我在使用pd.to_datetime的时候出现了以下的问题:
第一个是我的测试代码,用df = read_chunks.get_chunk()读取200000行的数据,然后用pd.to_datetime将日期做标准化处理,能够正常运行得到结果。
read_chunks = pd.read_csv(r'D:训练用数据.csv',encoding='gbk', iterator=True,chunksize=200000)
df = read_chunks.get_chunk() # 读取当前的分块
df['日期'] = pd.to_datetime(df['日期'])
# 两个时间之差
cha = (df['日期'] - datetime(2018,3,1)).dt.days
df['day'] = df['日期'].dt.day
df['weekday'] = df['日期'].dt.weekday
df['week'] = (cha//7)+1
df['hour'] = df['时间'].apply(lambda x: int(x.split(':')[0])) # str.split("[")[1]. split("]")[0]输出的是 [ 后的内容以及 ] 前的内容。
print(df)
但是我对全部数据进行处理的时候,使用了for循环遍历并将chunksize改为了10000000(完整的数据有1.4亿行),却出现了报错:
read_chunks = pd.read_csv(r'D:训练用数据.csv',encoding='gbk', iterator=True, chunksize=10000000)

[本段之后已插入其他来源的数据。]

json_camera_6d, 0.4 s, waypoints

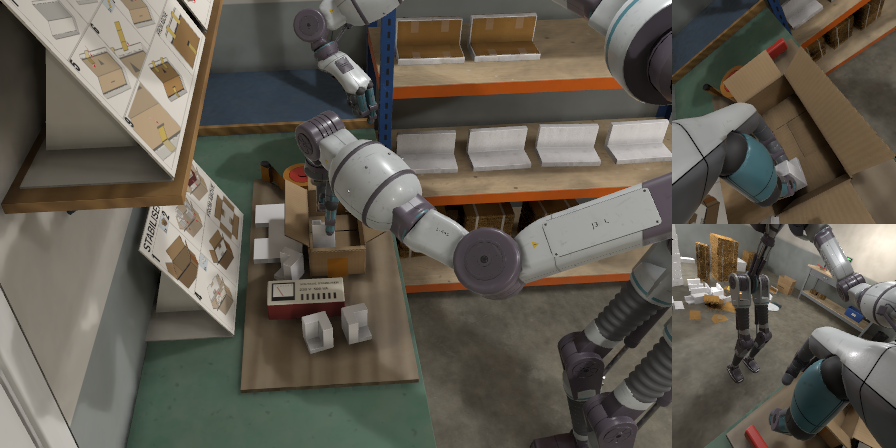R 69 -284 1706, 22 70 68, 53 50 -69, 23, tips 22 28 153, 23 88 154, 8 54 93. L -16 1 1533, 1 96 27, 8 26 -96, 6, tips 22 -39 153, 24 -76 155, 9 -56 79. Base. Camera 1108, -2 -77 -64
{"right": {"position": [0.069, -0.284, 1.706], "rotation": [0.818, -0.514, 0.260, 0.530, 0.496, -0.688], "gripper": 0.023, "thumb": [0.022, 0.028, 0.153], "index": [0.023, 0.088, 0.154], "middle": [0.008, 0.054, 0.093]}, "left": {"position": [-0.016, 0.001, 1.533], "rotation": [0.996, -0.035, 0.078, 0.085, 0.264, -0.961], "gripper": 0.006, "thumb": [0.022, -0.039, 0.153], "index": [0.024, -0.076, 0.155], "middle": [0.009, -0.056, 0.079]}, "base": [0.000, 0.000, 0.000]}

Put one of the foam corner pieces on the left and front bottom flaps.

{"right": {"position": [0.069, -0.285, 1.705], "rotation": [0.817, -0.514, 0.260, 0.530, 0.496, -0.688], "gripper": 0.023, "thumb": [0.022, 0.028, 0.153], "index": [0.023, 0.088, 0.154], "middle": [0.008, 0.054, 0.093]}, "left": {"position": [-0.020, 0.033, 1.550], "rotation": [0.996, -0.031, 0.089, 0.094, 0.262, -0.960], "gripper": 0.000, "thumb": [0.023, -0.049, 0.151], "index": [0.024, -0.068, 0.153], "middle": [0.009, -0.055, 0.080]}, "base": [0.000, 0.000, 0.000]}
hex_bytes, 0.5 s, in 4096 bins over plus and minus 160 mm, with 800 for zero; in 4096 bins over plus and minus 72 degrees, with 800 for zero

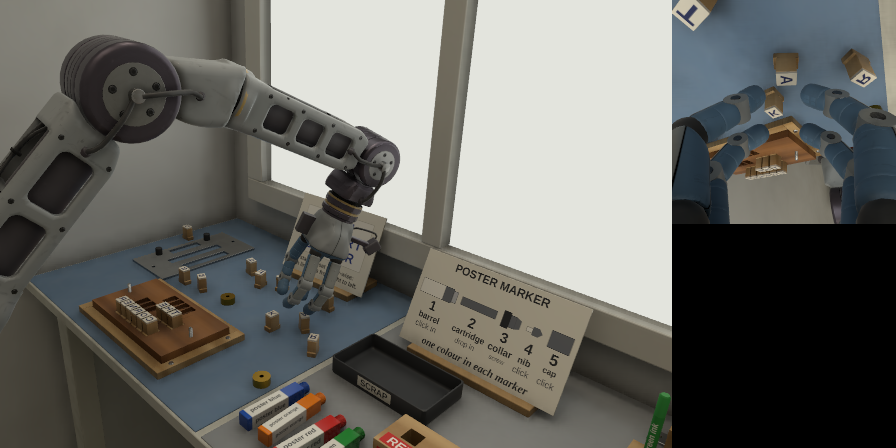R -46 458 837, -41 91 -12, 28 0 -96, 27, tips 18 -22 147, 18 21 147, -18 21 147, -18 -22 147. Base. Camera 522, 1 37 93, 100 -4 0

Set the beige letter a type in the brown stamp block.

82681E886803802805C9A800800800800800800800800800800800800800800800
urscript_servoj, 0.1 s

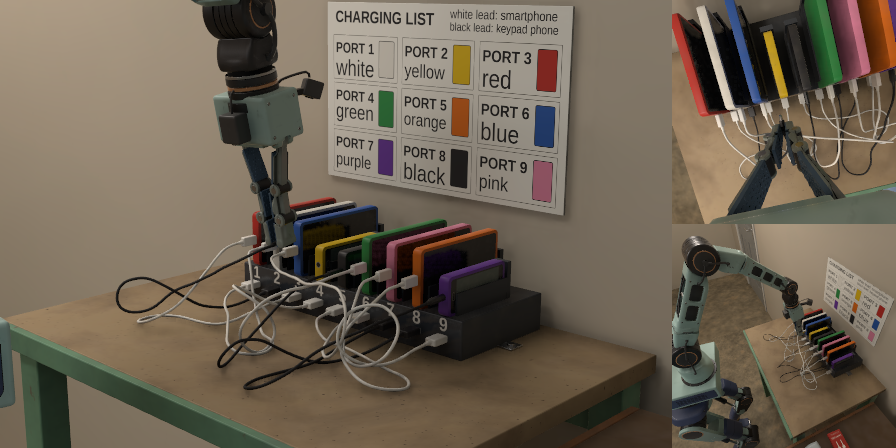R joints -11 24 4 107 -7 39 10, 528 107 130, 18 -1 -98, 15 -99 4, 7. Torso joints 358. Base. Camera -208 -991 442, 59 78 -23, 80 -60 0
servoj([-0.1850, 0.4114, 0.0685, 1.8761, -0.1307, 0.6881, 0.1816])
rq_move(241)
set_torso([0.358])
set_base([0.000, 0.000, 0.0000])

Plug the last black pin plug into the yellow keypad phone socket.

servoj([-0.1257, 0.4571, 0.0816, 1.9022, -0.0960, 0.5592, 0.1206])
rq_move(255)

# 这里加了iterator=True,df应该就不是dataframe的类型了,他能够使用df.get_chunk(chunksize)来分块读取
# 参数说明:
# iterator=True :开启迭代器
# chunksize=10000000:指定一个chunksize分块的大小来读取文件,此处是读取10000000个数据为一个块。
chunk_list = list()
# 遍历每一个分块,并且将分块放入chunk_list中
for df in read_chunks:
df['日期'] = pd.to_datetime(df['日期'])
# 两个时间之差
cha = (df['日期'] - datetime(2018, 3, 1)).dt.days
df['day'] = df['日期'].dt.day
df['weekday'] = df['日期'].dt.weekday
df['week'] = (cha // 7) + 1
df['hour'] = df['时间'].apply(lambda x: int(x.split(':')[0])) # str.split("[")[1]. split("]")[0]输出的是 [ 后的内容以及 ] 前的内容。
chunk_list.append(df)
df_all = pd.concat(chunk_list, ignore_index=False)
print(df_all)
报错信息如下:
Traceback (most recent call last):
File "D:\05tools\pycharm\xxxx.py", line 2187, in objects_to_datetime64ns
values, tz_parsed = conversion.datetime_to_datetime64(data.ravel("K"))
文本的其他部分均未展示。